RFR (11): 8205878: pthread_getcpuclockid is expected to return 0 code
David Holmes
david.holmes at oracle.com
Mon Jul 9 21:41:02 UTC 2018
Hi Chris,
On 10/07/2018 4:22 AM, Chris Plummer wrote:
> Hi David,
>
> Would it be better to problem list this test on solaris using
> JDK-8156708. That way when JDK-8156708 is fixed it can come off the
> problem list and start executing on solaris.
JDK-8156708 is already fixed - it's a dup of JDK-8154715. We could only
fix this for VM created threads. The general problem of TLS destructors
looping if a thread terminates without detaching from the VM is not
solvable - other than by not using TLS in the VM.
Thanks,
David
> thanks,
>
> Chris
>
> On 7/8/18 4:58 PM, David Holmes wrote:
>> tl;dr skip the new regression test on Solaris
>>
>> New webrev:
>>
>> http://cr.openjdk.java.net/~dholmes/8205878/webrev.v3/
>>
>> This excludes the test from running on Solaris, so the makefile
>> doesn't bother compiling this native test and the Java part of the
>> test adds:
>>
>> ! * @requires os.family != "windows" & os.family != "solaris"
>> * @summary Basic test of Thread and ThreadMXBean queries on a natively
>> * attached thread that has failed to detach before
>> terminating.
>> + * @comment The native code only supports POSIX so no windows
>> testing; also
>> + * we have to skip solaris as a terminating thread that
>> fails to
>> + * detach will hit an infinite loop due to TLS destructor
>> issues - see
>> + * comments in JDK-8156708
>>
>> Note this means that Solaris is not affected by the original issue
>> because a still-attached native thread can't actually terminate due to
>> the TLS destructor infinite-loop issue.
>>
>> Thanks,
>> David
>>
>> On 6/07/2018 6:07 PM, David Holmes wrote:
>>> <sigh> The new test is hanging on Solaris. I just discovered we don't
>>> run these tests on Solaris until tier4.
>>>
>>> David
>>>
>>> On 6/07/2018 8:40 AM, David Holmes wrote:
>>>> Hi Chris,
>>>>
>>>> Thanks for looking at this.
>>>>
>>>> Updated webrev:
>>>>
>>>> http://cr.openjdk.java.net/~dholmes/8205878/webrev.v2/
>>>>
>>>> Only real changes in ji05t001.c. (And fixed typo in the new test)
>>>>
>>>> More below ...
>>>>
>>>> On 6/07/2018 7:55 AM, Chris Plummer wrote:
>>>>> Hi David,
>>>>>
>>>>> Solaris problems aside, overall it looks fine. Some minor things I
>>>>> noted:
>>>>>
>>>>> I noticed that exitCode is never modified in agentA() or agentB(),
>>>>> so there isn't much point to having it. If you reach the bottom of
>>>>> the function, it passed, so PASSED can be returned. The code would
>>>>> be more clear if it did this. As-is it is implied that you can
>>>>> reach the bottom when it fails.
>>>>
>>>> I resisted any and all urges to do any kind of unrelated code
>>>> cleanup in the tests - once you start you may end up doing a full
>>>> rewrite.
>>>>
>>>>> Is detaching the threads along the failure paths really needed?

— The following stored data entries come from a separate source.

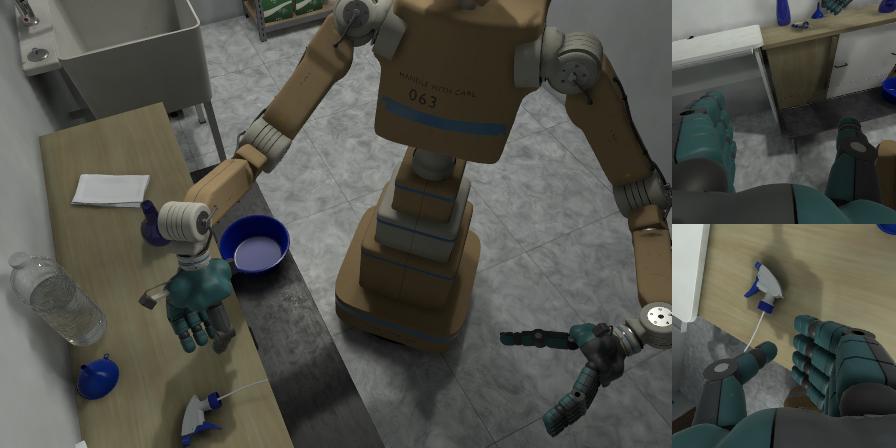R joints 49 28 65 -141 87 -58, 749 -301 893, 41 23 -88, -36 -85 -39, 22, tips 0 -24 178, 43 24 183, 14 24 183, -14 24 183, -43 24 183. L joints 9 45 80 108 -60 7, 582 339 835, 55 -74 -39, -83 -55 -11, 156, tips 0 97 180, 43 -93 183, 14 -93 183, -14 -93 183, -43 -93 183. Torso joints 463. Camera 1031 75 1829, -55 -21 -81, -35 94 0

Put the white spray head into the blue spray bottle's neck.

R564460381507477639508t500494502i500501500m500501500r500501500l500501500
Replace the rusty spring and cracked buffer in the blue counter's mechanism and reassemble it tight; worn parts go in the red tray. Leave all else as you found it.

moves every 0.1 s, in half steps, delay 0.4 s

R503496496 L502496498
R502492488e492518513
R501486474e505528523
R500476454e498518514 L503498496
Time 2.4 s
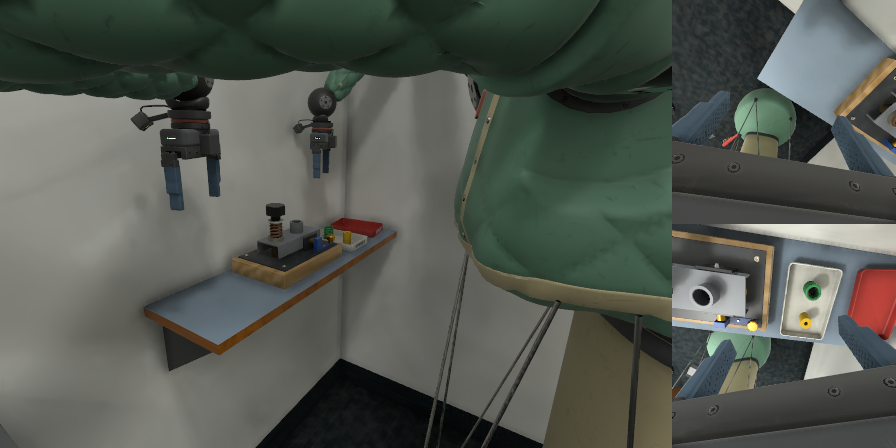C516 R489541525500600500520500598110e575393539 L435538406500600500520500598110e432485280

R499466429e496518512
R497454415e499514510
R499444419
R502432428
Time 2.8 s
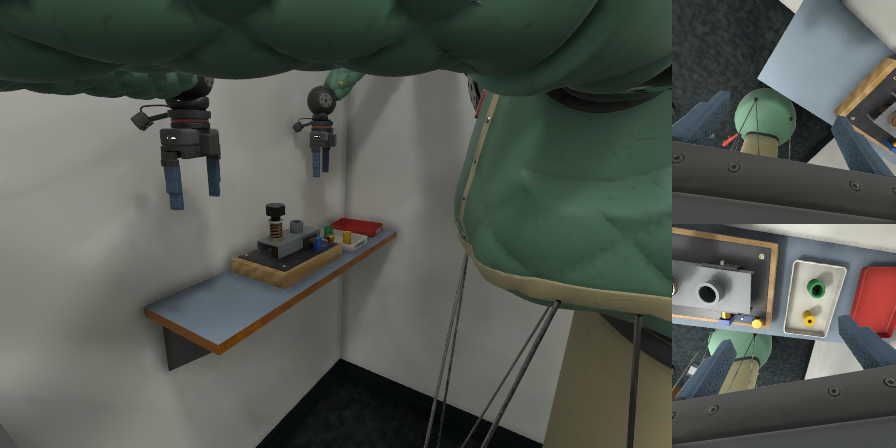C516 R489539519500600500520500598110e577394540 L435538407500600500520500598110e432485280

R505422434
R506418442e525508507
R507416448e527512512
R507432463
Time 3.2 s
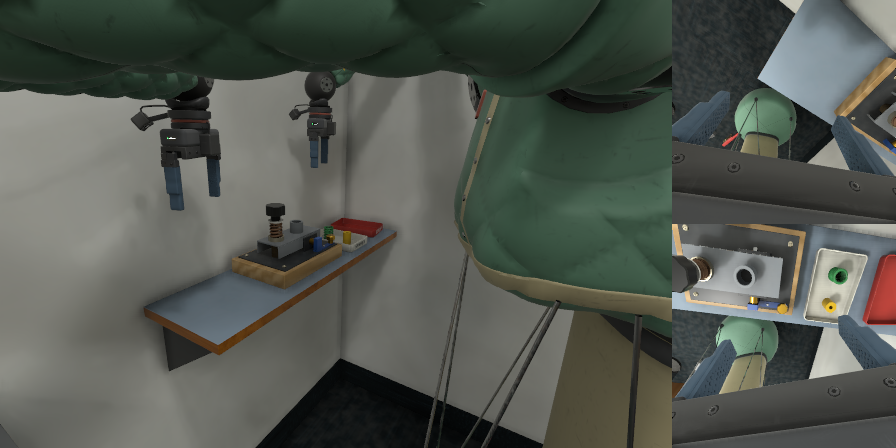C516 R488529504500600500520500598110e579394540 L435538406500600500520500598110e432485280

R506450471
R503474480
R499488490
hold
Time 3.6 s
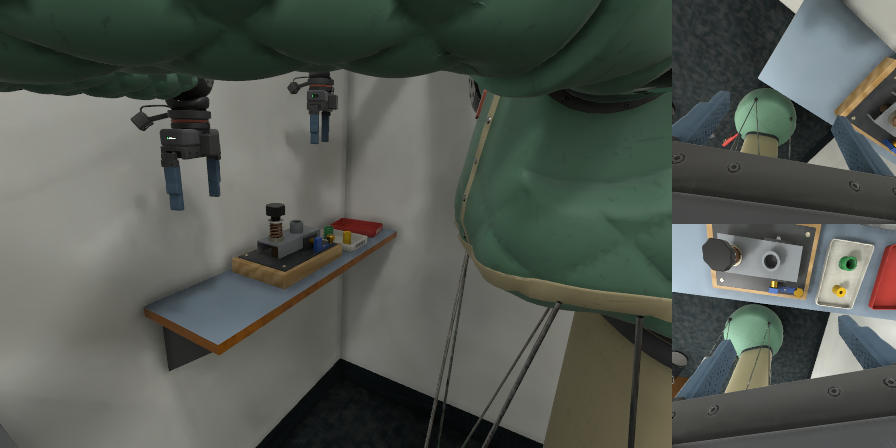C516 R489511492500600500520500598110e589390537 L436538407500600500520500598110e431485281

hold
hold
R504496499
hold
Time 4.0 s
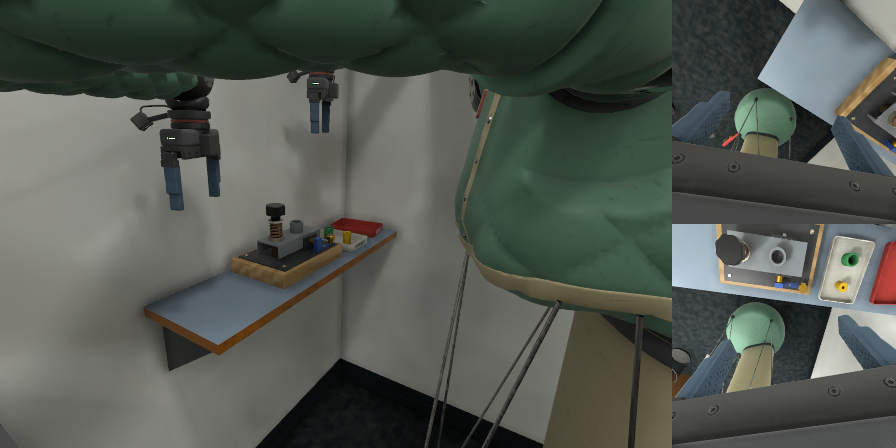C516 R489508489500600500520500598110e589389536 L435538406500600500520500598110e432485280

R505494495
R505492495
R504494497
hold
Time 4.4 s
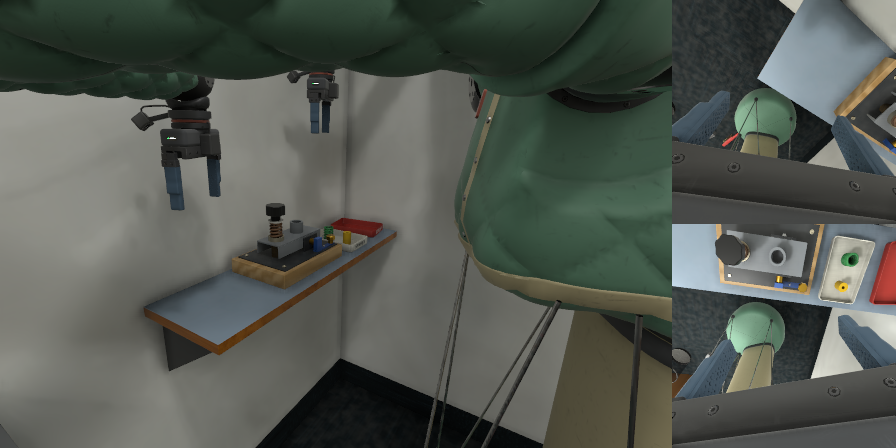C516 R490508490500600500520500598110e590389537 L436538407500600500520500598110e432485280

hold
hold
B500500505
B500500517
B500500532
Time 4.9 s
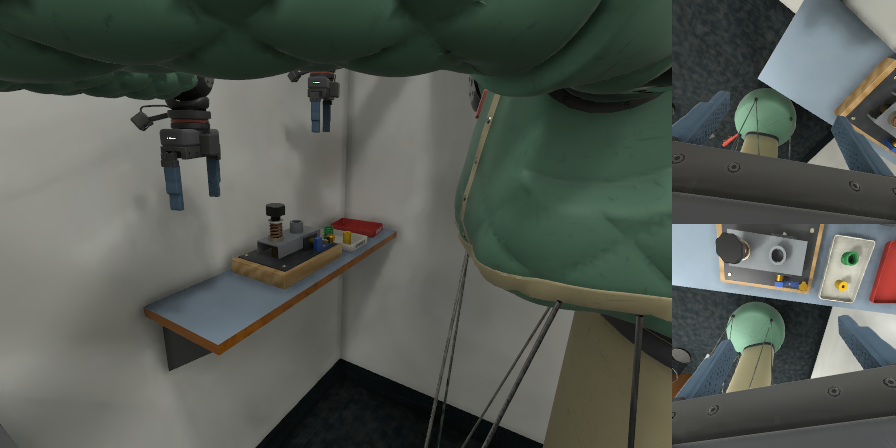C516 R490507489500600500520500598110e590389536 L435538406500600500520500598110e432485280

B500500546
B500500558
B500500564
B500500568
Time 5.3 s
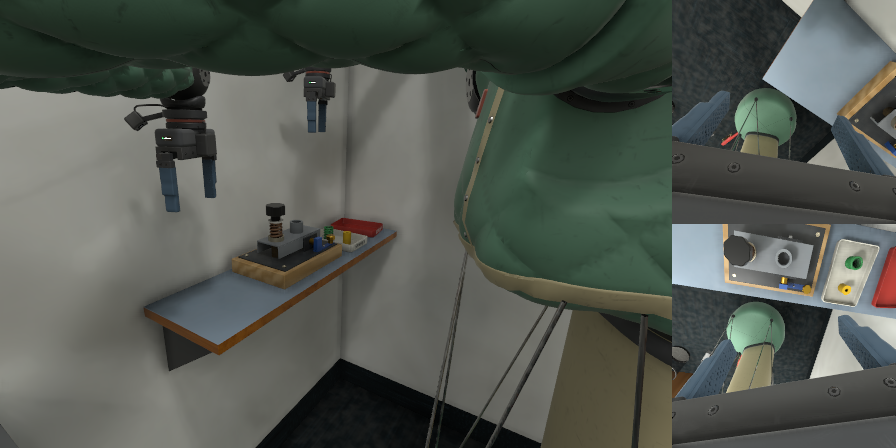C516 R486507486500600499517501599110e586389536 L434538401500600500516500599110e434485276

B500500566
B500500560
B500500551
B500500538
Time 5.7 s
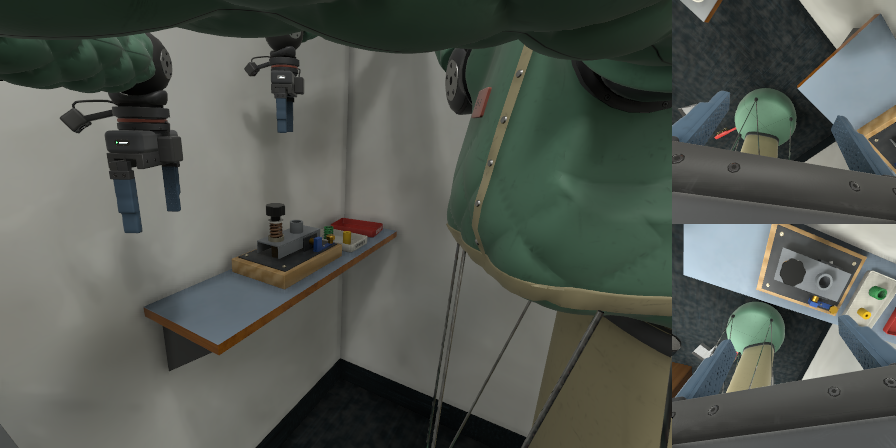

>>>>> exit() is called, so this would seem to make it unnecessary.
>>>>
>>>> You're right that isn't necessary. I'll remove the changes from
>>>> before the exits in ji05t001.c
>>>>
>>>>> I prefer assignments not to be embedded inside the "if" condition.
>>>>> The DetachCurrentThread code in THREAD_return() is much more
>>>>> readable than the similar code in agentA() and agentB().
>>>>
>>>> It's an existing style already used in that test e.g.
>>>>
>>>> 287 if ((res =
>>>> 288 JNI_ENV_PTR(vm)->AttachCurrentThread(
>>>> 289 JNI_ENV_ARG(vm, (void **) &env), (void *) 0))
>>>> != 0) {
>>>>
>>>> and I don't mind it, so I'd prefer not to change it.
>>>>
>>>>> In the test:
>>>>>
>>>>> 54 // Generally as long as we don't crash of throw
>>>>> unexpected
>>>>> 55 // exceptions then the test passes. In some cases we
>>>>> know exactly
>>>>>
>>>>> "of" should be "or".
>>>>
>>>> Well spotted. Thanks.
>>>>
>>>>> Shouldn't you be catching exceptions for all the Thread methods you
>>>>> are calling? Otherwise the test will exit if one is thrown, and the
>>>>> above comment indicates that you don't want this.
>>>>
>>>> I'm not expecting there to be any exceptions from any of the called
>>>> methods. That would potentially indicate a problem in handling the
>>>> terminated native thread, so would indicate a test failure.
>>>>
>>>>> Don't we normally put these tests in a package?
>>>>
>>>> Doesn't seem to be any hard and fast rule. I only uses packages when
>>>> they are important for the test. In runtime we have 905 java files
>>>> and only 116 have a package statement. It varies elsewhere.
>>>>
>>>> Thanks,
>>>> David
>>>>
>>>>> thanks,
>>>>>
>>>>> Chris
>>>>>
>>>>> On 7/5/18 2:58 AM, David Holmes wrote:
>>>>>> <sigh> Solaris compiler complains about doing a return from inside
>>>>>> a do-while loop. I'll have to rework part of the fix tomorrow.
>>>>>>
>>>>>> David
>>>>>>
>>>>>> On 5/07/2018 6:19 PM, David Holmes wrote:
>>>>>>> Bug: https://bugs.openjdk.java.net/browse/JDK-8205878
>>>>>>> Webrev: http://cr.openjdk.java.net/~dholmes/8205878/webrev/
>>>>>>>
>>>>>>> Problem:
>>>>>>>
>>>>>>> The tests create native threads that attach to the VM through
>>>>>>> JNI_AttachCurrentThread but which then terminate without
>>>>>>> detaching themselves. When the VM exits and we're using Flight
>>>>>>> Recorder "dumponexit" this leads to a call to VM_PrintThreads
>>>>>>> that in part wants to print the per-thread CPU usage. When we
>>>>>>> encounter the threads that have terminated already the low level
>>>>>>> pthread_getcpuclockid calls returns ESRCH but the code doesn't
>>>>>>> expect that and so fails an assert in debug mode and can SEGV in
>>>>>>> product mode.
>>>>>>>
>>>>>>> Solution:
>>>>>>>
>>>>>>> Serviceability-side: fix the tests
>>>>>>>
>>>>>>> Change the tests so that the threads detach before terminating.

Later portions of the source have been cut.